Décidé dès 2002 par la Direction Générale des Impôts (DGI), le projet de numérisation du cadastre français vient enfin d'aboutir. Le groupe Thalès, qui avait remporté en 2006 l'appel d'offre européen lancé par la DGI, devait assurer la mise en place d'un portail de consultation et de téléchargement du plan cadastral national, soit près de 600.000 feuilles représentant un volume de données estimé à 220 Go.

accueil

Le site cadastre.gouv.fr, lancé début février en version bêta, propose dès à présent la consultation des plans cadastraux de 52 départements français vectorialisés (format DXF-PCI norme EDIGEO) ou simplement scannés (fichiers bitmap en format Tiff), et à terme l'ensemble du territoire Dom compris.

L'utilisation est aisée au premier abord.
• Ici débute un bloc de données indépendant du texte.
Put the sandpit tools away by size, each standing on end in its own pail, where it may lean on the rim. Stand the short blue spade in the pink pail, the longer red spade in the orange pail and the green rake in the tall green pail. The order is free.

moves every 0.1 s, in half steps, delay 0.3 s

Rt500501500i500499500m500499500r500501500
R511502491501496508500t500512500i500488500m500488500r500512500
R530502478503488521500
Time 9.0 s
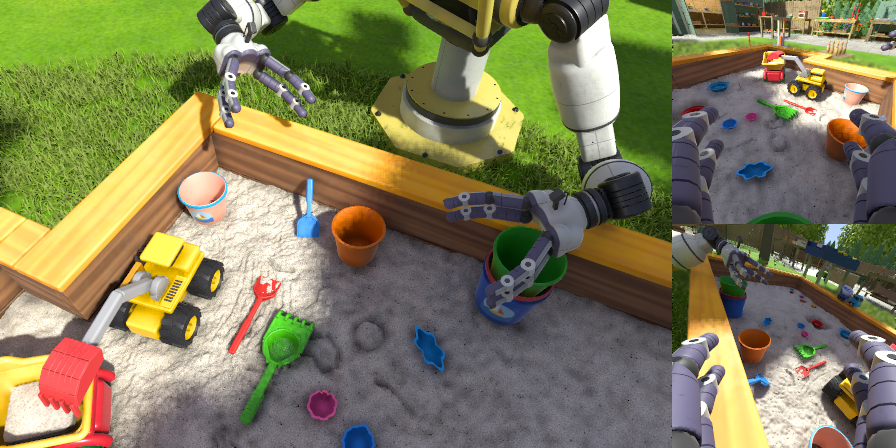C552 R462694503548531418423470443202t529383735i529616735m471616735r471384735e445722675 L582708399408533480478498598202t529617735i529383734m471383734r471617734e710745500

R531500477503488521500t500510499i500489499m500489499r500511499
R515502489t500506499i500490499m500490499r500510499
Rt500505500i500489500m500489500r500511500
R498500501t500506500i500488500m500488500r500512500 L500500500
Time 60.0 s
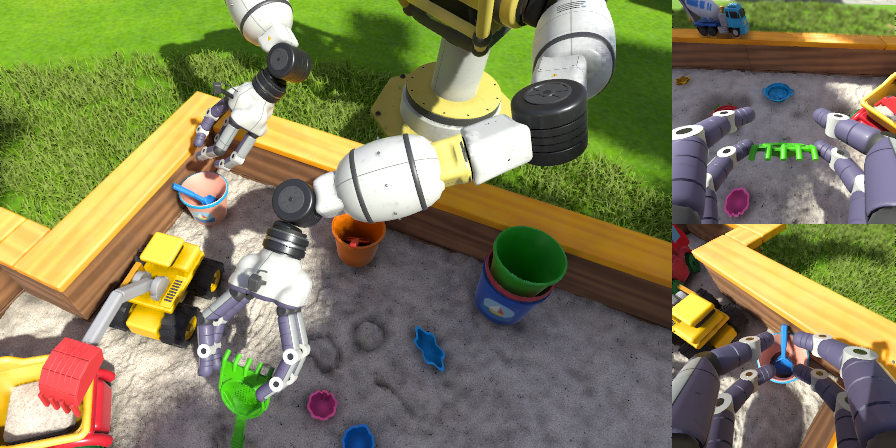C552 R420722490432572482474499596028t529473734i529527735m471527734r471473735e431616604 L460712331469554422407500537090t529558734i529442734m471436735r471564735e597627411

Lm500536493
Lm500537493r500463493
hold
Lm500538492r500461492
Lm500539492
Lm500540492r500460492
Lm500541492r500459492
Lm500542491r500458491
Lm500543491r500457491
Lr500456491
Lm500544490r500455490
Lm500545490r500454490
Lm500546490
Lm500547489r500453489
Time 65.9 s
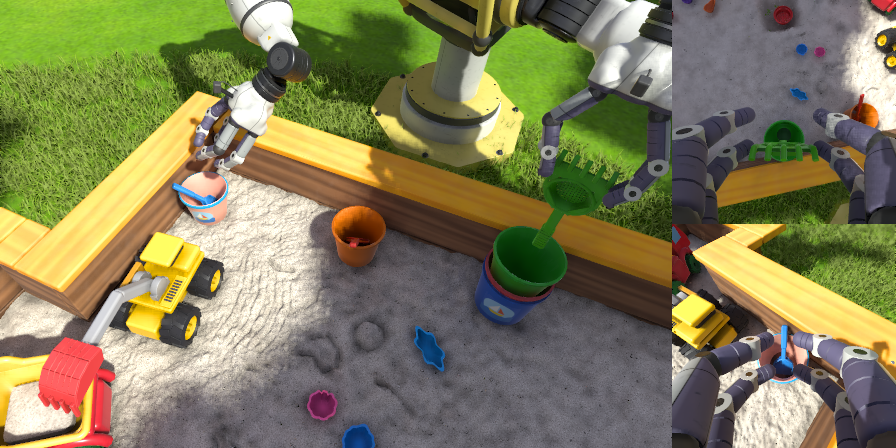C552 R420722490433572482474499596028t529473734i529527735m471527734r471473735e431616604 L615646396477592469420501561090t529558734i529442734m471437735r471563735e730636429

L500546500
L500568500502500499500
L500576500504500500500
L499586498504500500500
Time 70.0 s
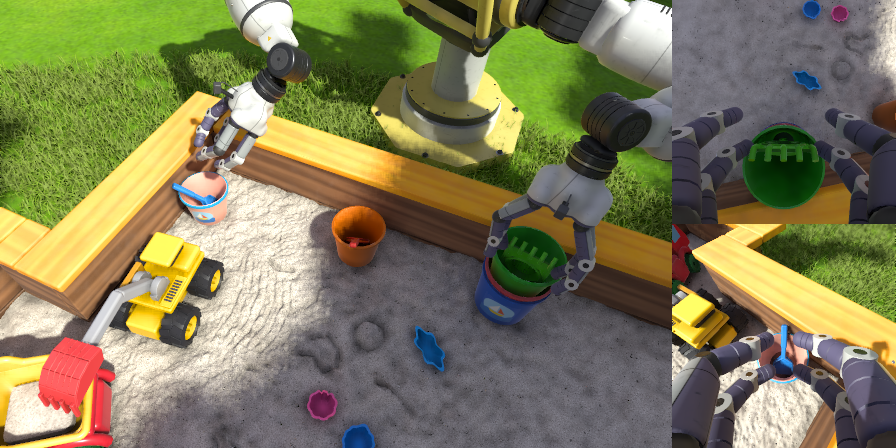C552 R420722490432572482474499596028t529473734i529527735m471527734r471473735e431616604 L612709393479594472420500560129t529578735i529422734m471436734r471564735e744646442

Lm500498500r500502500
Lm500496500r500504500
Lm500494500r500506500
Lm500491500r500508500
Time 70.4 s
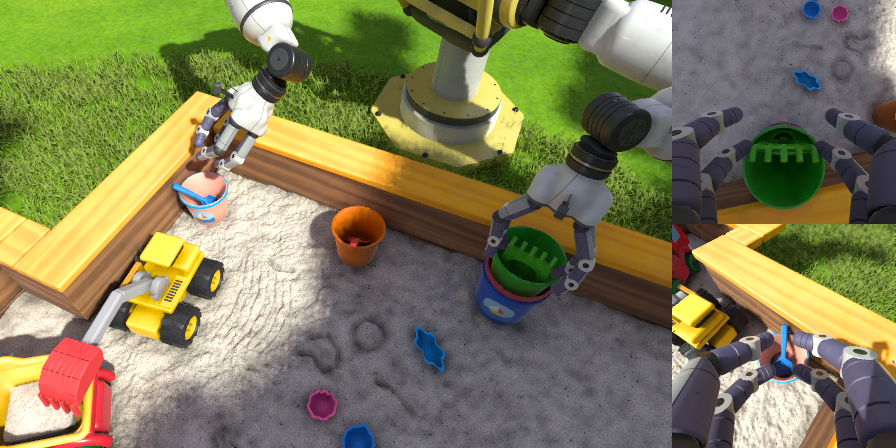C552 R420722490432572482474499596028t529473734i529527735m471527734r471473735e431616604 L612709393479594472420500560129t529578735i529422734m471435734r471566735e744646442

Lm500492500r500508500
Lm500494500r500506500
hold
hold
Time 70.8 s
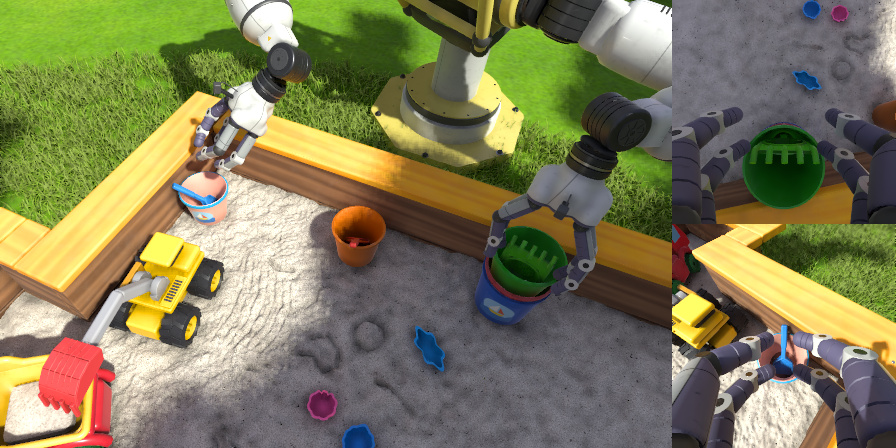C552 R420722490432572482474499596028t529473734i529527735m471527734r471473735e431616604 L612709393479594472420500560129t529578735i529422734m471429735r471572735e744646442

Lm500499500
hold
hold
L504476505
Une fois sélectionnés les critères de recherche (par lieu ou référence parcellaire), on accède à une interface de navigation relativement simple permettant une visualisation rapide du plan (déplacement facile, zoom...), mais également la consultation de certaines informations intéressantes.

trois niveaux de détail

Ainsi, il est possible de :

  • mesurer (distance, surface, périmètre, angle),
  • dessiner (lignes, annotations...),
  • s'informer sur une parcelle (référence, surface et adresse, voir photo ci-dessous),
  • télécharger au format PDF un aperçu du plan consulté en A4 ou A3, d'échelle variant entre 1/200è et 1/1000è.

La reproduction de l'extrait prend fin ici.